Protein cysteine oxidation states. Cysteine residues in proteins can exist in different oxidation states, ranging from reduced free thiols to reversible oxidized forms (disulfides, S-nitrosothiols, sulfenic acids, and sulfinic acids) to irreversible sulfonic acids. *Reversibility of protein cysteine sulfinic acids has so far been demonstrated only for some sulfinylated peroxiredoxins and requires the enzymatic activity of sulfiredoxin.

FIG. 8.

Structure of methionine sulfoxide. Methionine contains a sulfur atom that is also susceptible to oxidation and can give rise to methionine sulfoxide.
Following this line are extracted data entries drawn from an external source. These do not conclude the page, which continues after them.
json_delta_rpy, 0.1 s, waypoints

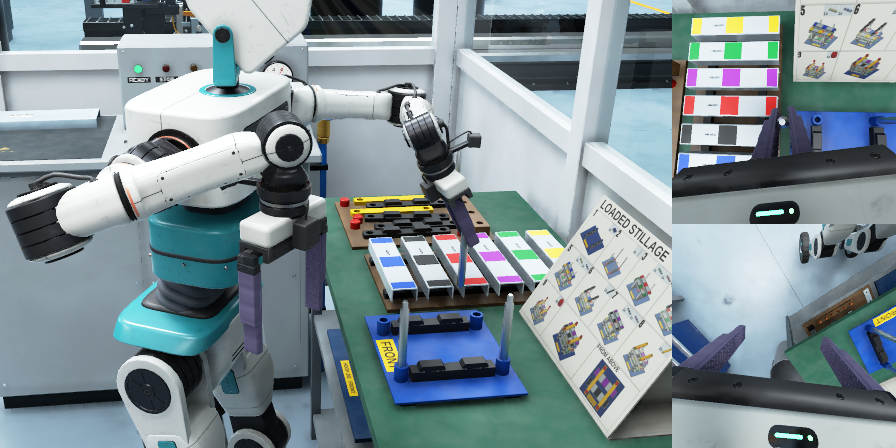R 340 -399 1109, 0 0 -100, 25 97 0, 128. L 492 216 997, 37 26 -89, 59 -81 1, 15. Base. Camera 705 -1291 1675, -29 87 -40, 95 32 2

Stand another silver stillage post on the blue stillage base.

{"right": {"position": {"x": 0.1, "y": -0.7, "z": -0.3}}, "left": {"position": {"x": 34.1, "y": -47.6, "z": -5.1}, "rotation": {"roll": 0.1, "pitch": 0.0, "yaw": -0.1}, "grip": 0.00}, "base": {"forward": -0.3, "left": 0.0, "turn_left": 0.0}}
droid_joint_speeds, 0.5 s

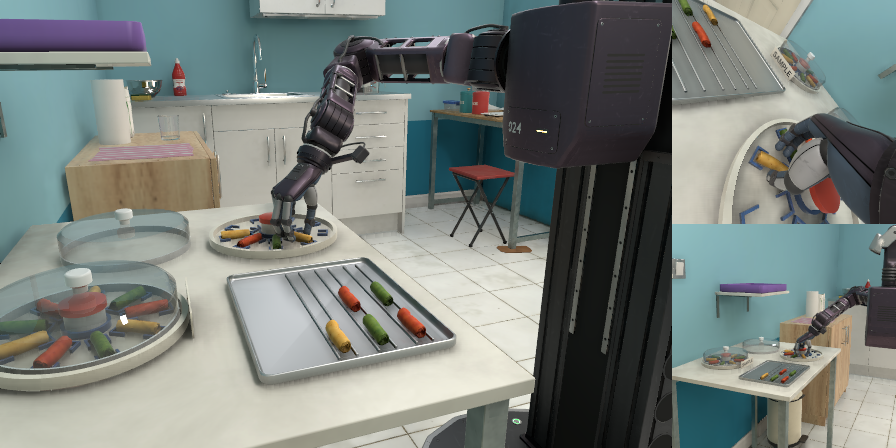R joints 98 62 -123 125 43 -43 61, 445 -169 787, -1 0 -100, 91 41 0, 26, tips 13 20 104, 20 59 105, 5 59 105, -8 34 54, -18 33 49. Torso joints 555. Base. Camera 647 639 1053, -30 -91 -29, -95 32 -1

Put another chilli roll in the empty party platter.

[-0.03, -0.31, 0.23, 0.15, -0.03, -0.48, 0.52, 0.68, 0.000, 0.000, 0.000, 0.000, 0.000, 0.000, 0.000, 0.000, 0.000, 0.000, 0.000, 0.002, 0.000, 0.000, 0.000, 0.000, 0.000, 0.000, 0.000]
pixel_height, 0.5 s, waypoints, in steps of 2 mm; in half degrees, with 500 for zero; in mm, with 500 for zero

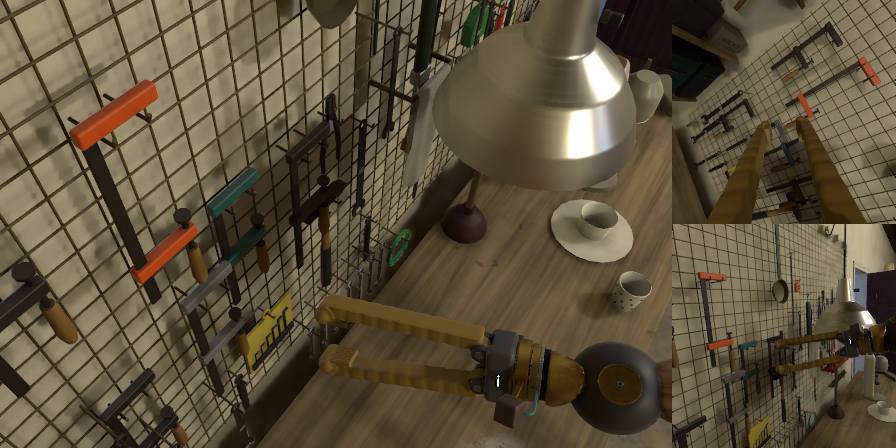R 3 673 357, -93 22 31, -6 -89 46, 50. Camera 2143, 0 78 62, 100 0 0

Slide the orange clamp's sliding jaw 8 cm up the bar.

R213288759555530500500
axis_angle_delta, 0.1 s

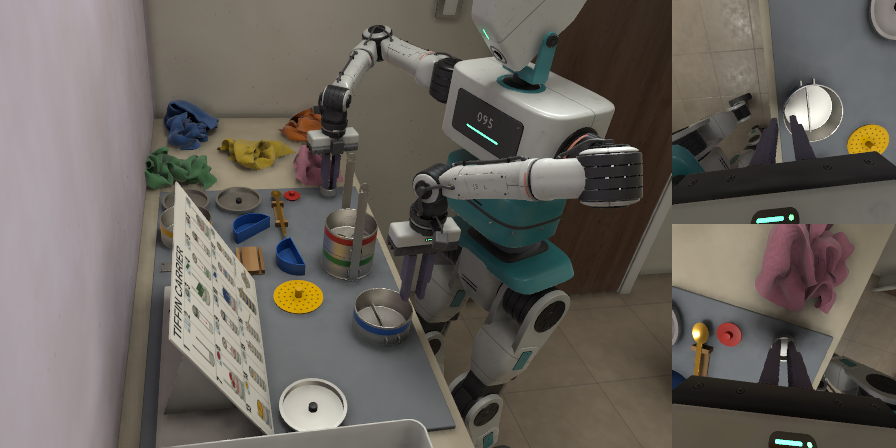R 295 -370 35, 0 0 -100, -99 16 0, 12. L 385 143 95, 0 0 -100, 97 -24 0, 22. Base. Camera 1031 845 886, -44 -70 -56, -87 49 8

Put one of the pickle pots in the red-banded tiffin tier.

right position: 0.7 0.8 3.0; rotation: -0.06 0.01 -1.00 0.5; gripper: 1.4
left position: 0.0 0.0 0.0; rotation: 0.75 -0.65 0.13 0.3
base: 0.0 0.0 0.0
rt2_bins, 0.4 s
The methionine sulfoxide is depicted as part of a polypeptide/protein.

FIG. 9.

Structure of 8-oxo-2′-deoxyguanosine and 8-oxo-guanosine. Oxidation of DNA and RNA commonly occurs in the guanosine moiety, leading to 8-oxo-2′-deoxyguanosine and 8-oxo-guanosine, respectively.

FIG. 10.

Protein thiol-disulfide oxidoreductases regulate the redox state of protein thiols. Different thiol compounds can be present under different redox states, depending on the overall redox state of the cell, from the more reduced (left) to more oxidized (right), and the significance of a specific biomarker will depend on its intracellular localization, tissue expression, and redox potential.